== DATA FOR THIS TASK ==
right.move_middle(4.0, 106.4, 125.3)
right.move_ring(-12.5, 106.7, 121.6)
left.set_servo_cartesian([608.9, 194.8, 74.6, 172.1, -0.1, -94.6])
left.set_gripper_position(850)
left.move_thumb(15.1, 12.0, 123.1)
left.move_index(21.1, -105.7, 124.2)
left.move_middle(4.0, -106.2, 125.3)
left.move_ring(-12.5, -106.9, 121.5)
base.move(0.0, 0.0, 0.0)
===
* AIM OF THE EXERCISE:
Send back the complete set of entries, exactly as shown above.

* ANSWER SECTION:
right.move_middle(4.0, 106.4, 125.3)
right.move_ring(-12.5, 106.7, 121.6)
left.set_servo_cartesian([608.9, 194.8, 74.6, 172.1, -0.1, -94.6])
left.set_gripper_position(850)
left.move_thumb(15.1, 12.0, 123.1)
left.move_index(21.1, -105.7, 124.2)
left.move_middle(4.0, -106.2, 125.3)
left.move_ring(-12.5, -106.9, 121.5)
base.move(0.0, 0.0, 0.0)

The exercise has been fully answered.